L4E Cases and Algorithms:

Case 1: 3-Cycle Edges Clockwise
- Description: Three edges are out of place and need to cycle clockwise.
- Algorithm: U’ L’ U L U’ L’ U L
Case 2: 3-Cycle Edges Counterclockwise
- Description: Three edges are out of place and need to cycle counterclockwise.
- Algorithm: U R U’ R’ U R U’ R’
Case 3: Adjacent Edge Swap
- Description: Two adjacent edges need to swap places.
- Algorithm: R’ L R L’
Case 4: Opposite Edge Swap
- Description: Two opposite edges need to swap places.
- Algorithm: L U’ L’ U L U’ L’
Case 5: Two Edges Correct, Two Edges Misoriented
- Description: Two edges are correctly positioned, but two others need orientation.
- Algorithm: U R U’ L U R’ U’ L’
Case 6: All Edges Correct but Misoriented
- Description: All four edges are in the correct positions, but their orientation is incorrect.
- Algorithm: R’ U’ R U’ R’ U R
Case 7: All Edges Correct (Skip Case)
- Description: All edges are already correctly oriented and positioned.
- No Algorithm Needed: Proceed to adjust the tips if necessary.

Step 3: Apply the Appropriate Algorithm

Once you identify which case the last four edges represent, apply the corresponding algorithm to solve them.
Repeat the algorithms if needed until all edges are oriented and positioned correctly.

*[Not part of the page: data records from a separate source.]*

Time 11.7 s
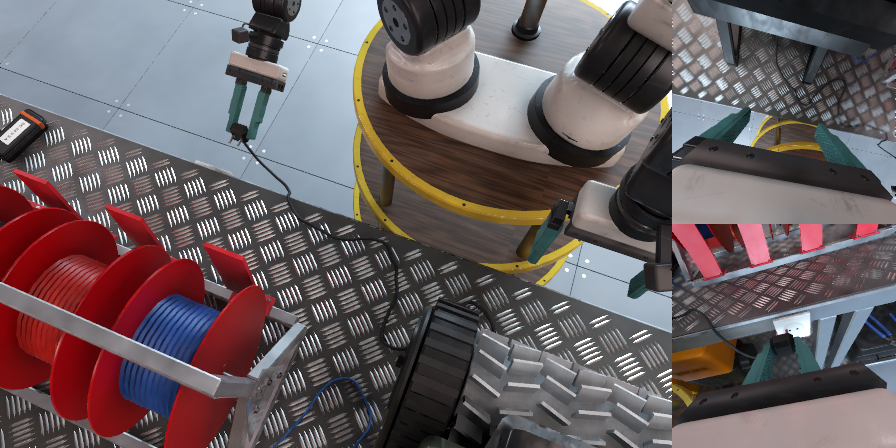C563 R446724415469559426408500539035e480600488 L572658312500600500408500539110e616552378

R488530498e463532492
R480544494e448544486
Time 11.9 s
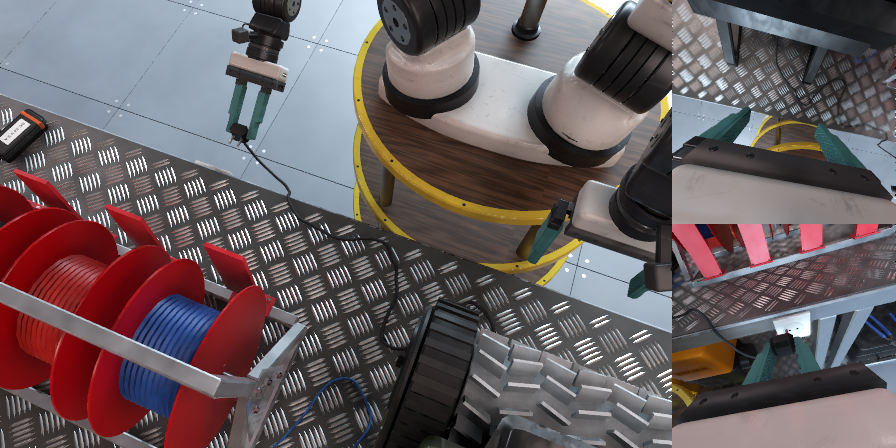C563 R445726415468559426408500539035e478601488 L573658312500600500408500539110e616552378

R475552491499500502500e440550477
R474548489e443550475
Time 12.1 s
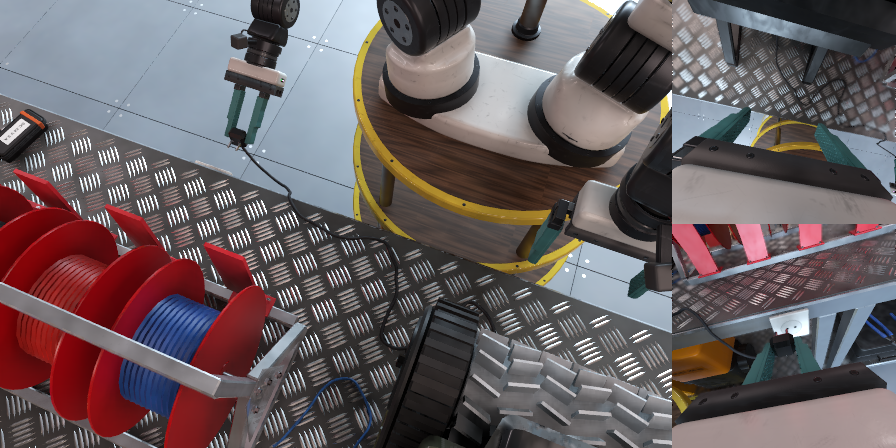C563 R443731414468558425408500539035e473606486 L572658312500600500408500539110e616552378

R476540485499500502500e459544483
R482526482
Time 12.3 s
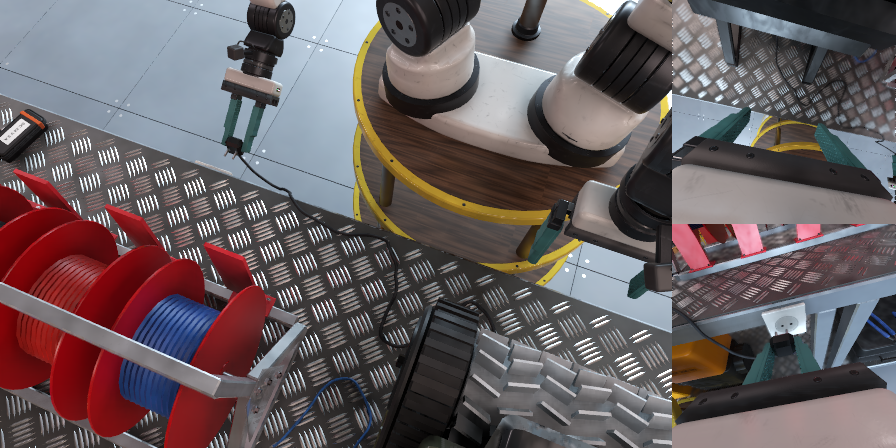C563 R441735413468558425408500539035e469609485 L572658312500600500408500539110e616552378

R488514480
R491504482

Step 4: Adjust the Tips if Necessary

After solving all the edges, ensure all the tips are correctly aligned. If any tips have been accidentally moved during the previous steps, simply rotate them to match the adjacent centrepieces.

Conclusion for Advanced L4E Method:

By recognizing these specific cases and applying the correct algorithms, you can efficiently solve the Pyraminx Cube using the L4E method. This advanced method minimizes the number of steps needed and is ideal for speed cubing.